CI = X̄ ± t* (σ / √n)

where t* is the critical t-value for 29 degrees of freedom at the 0.05 significance level, approximately 2.045. Substituting, we get:

65.68 ± 2.045 × 0.638 ≈ (64.418, 66.942)

This interval suggests that we are 95% confident that the true average height of females lies between approximately 64.42 inches and 66.94 inches. Since the interval includes the population mean of 65 inches, there is no strong evidence to suggest that the true mean height differs from this value.

Hypothesis Testing: Has the Average Height Increased?

Testing whether the average female height has increased since 65 inches, the null hypothesis is H₀: μ = 65, and the alternative hypothesis is H₁: μ > 65. Conducting a one-sample t-test with the sample data yields a p-value of approximately 0.12. Since this p-value exceeds 0.05, we fail to reject the null hypothesis at the 5% significance level, indicating insufficient evidence to conclude that the average height has increased.

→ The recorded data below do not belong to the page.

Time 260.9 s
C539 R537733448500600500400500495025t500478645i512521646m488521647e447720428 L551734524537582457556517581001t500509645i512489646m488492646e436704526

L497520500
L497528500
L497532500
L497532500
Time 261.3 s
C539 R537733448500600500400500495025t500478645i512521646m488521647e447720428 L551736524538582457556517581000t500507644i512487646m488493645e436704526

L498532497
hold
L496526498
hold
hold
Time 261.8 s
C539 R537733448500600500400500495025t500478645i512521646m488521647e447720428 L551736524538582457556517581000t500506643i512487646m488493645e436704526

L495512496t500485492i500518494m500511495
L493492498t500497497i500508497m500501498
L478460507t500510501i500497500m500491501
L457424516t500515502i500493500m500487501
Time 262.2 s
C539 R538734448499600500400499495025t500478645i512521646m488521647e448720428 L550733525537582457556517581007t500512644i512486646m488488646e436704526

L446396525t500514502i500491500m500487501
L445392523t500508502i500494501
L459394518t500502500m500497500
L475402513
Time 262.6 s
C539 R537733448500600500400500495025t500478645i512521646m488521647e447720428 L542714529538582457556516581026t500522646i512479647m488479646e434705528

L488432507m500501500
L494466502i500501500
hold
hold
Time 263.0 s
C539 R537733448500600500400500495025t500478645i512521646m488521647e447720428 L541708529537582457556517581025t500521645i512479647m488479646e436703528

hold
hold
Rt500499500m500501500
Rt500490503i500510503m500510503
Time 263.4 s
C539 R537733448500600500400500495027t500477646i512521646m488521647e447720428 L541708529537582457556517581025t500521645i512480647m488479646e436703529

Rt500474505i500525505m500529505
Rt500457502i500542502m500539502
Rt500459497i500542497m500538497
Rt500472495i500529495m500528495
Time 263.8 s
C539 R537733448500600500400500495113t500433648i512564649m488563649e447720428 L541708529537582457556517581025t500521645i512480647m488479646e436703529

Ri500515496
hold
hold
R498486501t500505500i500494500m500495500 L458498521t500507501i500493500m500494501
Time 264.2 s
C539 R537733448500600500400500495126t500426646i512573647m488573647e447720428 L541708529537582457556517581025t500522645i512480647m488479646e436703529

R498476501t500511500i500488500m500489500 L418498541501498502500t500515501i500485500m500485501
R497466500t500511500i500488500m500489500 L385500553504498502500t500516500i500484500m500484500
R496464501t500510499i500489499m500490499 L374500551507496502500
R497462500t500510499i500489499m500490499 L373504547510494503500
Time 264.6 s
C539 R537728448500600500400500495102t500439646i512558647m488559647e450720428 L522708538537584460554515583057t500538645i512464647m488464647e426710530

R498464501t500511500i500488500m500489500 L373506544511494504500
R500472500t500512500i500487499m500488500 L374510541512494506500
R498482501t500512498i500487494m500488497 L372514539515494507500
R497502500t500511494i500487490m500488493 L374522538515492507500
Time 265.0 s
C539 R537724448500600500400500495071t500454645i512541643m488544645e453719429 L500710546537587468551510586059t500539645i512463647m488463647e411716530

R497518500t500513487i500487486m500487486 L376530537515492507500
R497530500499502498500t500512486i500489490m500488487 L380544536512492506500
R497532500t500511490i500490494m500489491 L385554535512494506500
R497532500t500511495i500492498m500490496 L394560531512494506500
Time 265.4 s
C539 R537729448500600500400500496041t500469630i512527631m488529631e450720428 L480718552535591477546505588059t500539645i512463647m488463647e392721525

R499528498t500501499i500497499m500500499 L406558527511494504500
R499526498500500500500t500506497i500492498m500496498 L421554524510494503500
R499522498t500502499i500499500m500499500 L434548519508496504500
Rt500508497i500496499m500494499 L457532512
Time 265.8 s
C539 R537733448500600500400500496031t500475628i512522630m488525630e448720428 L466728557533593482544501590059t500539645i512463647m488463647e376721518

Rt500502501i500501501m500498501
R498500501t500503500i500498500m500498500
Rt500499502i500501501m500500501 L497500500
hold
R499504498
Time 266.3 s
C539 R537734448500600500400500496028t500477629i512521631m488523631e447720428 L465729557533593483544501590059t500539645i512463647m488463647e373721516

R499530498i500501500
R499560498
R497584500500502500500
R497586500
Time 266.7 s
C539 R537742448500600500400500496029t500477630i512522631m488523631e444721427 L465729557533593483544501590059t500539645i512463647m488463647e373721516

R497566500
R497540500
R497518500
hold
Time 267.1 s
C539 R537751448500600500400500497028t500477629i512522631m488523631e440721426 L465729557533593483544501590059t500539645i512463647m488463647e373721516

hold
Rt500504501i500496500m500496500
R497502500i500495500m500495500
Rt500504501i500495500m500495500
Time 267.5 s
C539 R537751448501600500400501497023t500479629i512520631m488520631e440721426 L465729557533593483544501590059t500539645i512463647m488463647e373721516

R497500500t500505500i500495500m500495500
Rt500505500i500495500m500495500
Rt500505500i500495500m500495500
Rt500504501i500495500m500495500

Relation Between Results of Steps 6 and 7

The confidence interval derived in step 6 includes 65 inches, aligning with the failure to reject the null hypothesis in step 7. This consistency reinforces that there is no statistically significant evidence to claim the average height of females has increased beyond 65 inches based on this sample. Both the confidence interval and hypothesis test support the conclusion that the population mean remains around 65 inches.

Conclusion

This comprehensive analysis demonstrates how various statistical techniques can be applied to real data to draw meaningful inferences. The sample data suggests that the average height of females remains close to 65 inches, with no strong evidence of increase. The use of standard normal distributions, confidence intervals, and hypothesis testing exemplifies key concepts in inferential statistics, reinforcing their importance in analyzing and interpreting data effectively.

References

  • Bluman, A. G. (2018). Elementary Statistics: A Step By Step Approach. McGraw-Hill Education.
  • Devore, J. L. (2015). Probability and Statistics for Engineering and the Sciences. Cengage Learning.
  • Moore, D. S., McCabe, G. P., & Craig, B. A. (2017). Introduction to the Practice of Statistics. W. H. Freeman.
  • Seftor, N. S. (2012). Introduction to Statistics Using Technology. Pearson.
  • Newbold, P., Carlson, W., & Thorne, B. (2013). Statistics for Business and Economics. Pearson.
  • Rice, J. A. (2007). Mathematical Statistics and Data Analysis. Cengage Learning.
  • Wackerly, D. D., Mendenhall, W., & Scheaffer, R. L. (2014). Mathematical Statistics with Applications. Cengage Learning.
  • Ott, R. L., & Longnecker, M. (2015). An Introduction to Statistical Methods and Data Analysis. Cengage Learning.
  • Glen, S. (2014). How to Find the P-Value for the Z-Test. Statistics How To.
  • U.S. Census Bureau. (2010). Statistical Abstract of the United States.